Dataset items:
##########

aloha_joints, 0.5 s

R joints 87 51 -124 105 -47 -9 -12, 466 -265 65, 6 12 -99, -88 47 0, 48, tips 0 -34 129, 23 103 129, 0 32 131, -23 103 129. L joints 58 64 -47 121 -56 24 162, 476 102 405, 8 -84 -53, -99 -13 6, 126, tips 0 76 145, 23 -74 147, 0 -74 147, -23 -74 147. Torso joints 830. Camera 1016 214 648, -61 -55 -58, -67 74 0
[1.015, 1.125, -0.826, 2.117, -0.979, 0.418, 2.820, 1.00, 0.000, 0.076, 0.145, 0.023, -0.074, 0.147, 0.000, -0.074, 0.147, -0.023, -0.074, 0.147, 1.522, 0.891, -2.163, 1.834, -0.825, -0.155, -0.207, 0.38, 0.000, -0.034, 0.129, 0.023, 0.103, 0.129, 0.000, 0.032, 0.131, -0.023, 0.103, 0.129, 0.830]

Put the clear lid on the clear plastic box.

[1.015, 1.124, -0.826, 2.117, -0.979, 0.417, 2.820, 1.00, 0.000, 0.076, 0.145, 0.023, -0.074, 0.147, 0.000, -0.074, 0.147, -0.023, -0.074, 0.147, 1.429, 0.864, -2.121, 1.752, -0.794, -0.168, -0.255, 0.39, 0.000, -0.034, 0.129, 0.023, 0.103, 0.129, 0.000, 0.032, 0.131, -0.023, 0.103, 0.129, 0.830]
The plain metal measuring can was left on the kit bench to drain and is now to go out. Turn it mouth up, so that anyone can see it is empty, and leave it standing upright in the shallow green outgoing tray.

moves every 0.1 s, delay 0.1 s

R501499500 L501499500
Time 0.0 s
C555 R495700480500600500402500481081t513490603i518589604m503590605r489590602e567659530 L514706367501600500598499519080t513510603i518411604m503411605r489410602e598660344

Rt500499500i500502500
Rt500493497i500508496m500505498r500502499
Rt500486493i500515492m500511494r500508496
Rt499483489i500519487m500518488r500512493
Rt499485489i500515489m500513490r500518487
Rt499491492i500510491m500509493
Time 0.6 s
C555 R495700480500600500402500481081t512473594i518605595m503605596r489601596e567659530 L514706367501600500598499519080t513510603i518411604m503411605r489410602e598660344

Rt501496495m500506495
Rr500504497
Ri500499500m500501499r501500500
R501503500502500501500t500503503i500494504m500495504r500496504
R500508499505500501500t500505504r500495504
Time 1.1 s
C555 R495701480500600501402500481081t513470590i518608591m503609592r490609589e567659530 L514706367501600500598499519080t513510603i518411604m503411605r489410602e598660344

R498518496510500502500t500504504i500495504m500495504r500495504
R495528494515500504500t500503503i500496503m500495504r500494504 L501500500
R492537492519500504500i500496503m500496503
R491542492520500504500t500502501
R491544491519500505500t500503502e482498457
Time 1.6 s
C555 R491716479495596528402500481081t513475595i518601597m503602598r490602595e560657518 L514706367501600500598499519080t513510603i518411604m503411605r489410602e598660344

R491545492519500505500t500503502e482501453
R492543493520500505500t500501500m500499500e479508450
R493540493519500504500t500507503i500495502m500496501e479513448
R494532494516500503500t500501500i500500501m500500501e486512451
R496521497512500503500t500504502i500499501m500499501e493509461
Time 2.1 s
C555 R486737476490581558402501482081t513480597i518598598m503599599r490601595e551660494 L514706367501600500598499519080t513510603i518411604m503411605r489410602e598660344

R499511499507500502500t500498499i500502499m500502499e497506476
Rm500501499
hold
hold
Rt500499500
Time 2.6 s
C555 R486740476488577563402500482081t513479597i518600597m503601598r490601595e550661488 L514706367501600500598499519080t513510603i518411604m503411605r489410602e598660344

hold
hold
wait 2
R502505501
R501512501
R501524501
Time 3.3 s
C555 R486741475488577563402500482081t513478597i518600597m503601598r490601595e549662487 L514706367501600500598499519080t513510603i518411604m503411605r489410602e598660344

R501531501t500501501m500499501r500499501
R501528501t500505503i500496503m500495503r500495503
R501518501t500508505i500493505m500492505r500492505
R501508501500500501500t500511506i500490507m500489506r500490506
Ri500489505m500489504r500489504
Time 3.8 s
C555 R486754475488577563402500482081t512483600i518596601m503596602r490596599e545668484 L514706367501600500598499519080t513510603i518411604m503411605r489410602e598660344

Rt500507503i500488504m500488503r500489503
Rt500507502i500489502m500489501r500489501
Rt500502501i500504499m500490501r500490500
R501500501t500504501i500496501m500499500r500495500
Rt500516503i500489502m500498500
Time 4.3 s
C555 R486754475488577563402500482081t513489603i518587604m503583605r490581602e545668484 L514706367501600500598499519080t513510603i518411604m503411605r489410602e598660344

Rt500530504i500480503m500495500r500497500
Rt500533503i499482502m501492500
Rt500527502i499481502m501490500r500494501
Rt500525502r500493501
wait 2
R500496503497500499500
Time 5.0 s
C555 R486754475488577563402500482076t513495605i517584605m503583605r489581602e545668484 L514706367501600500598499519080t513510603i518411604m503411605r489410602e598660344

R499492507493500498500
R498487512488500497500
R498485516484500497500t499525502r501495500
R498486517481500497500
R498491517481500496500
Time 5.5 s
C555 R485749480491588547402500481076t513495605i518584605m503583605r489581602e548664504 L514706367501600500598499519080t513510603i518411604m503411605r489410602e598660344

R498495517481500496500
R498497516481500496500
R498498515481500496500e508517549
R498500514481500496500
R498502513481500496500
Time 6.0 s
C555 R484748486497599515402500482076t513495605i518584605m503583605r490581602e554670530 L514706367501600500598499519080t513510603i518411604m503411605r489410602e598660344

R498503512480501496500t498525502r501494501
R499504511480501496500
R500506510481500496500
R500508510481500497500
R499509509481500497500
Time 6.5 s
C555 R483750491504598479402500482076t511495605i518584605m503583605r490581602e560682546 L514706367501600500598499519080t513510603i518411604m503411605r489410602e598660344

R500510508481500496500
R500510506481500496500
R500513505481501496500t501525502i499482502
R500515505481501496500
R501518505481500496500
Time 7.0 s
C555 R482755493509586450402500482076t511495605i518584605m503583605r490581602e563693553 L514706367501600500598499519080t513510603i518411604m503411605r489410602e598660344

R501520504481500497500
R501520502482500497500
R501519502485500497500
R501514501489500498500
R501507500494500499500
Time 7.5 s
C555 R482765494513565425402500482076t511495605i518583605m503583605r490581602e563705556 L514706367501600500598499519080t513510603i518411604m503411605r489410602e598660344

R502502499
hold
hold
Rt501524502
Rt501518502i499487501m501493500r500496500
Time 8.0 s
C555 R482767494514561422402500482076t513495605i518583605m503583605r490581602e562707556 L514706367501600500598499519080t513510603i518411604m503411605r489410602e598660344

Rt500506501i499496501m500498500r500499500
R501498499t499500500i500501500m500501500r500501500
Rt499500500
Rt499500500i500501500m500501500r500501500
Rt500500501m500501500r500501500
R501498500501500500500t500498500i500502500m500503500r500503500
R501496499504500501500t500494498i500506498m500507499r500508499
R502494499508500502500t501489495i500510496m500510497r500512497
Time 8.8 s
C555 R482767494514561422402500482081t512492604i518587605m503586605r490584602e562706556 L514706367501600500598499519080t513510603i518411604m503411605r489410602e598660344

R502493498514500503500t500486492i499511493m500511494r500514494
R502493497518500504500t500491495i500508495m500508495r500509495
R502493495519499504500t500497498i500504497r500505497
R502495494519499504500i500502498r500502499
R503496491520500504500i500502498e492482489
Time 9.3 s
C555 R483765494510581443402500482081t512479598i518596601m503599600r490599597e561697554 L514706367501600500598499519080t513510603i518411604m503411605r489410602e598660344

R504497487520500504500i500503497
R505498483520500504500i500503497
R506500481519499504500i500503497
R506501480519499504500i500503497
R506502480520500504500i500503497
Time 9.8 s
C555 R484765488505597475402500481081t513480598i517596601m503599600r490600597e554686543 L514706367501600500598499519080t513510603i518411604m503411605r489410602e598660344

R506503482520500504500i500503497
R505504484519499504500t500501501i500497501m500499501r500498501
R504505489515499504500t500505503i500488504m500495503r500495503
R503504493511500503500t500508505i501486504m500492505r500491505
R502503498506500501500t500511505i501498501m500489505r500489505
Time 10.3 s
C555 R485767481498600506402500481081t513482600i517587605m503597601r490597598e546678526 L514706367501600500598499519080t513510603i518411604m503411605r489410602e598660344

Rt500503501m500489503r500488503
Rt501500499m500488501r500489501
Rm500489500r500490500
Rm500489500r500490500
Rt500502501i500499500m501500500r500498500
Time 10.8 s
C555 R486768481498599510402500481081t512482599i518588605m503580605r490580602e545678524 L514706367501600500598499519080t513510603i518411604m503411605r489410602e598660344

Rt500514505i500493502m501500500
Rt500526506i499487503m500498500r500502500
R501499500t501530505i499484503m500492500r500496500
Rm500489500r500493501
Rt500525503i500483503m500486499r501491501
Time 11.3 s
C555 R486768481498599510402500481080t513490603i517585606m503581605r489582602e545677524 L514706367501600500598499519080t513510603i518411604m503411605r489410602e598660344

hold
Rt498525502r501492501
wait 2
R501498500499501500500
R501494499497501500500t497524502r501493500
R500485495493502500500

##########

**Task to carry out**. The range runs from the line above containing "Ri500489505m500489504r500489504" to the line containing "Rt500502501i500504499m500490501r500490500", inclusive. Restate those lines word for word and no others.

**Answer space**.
Ri500489505m500489504r500489504
Time 3.8 s
C555 R486754475488577563402500482081t512483600i518596601m503596602r490596599e545668484 L514706367501600500598499519080t513510603i518411604m503411605r489410602e598660344

Rt500507503i500488504m500488503r500489503
Rt500507502i500489502m500489501r500489501
Rt500502501i500504499m500490501r500490500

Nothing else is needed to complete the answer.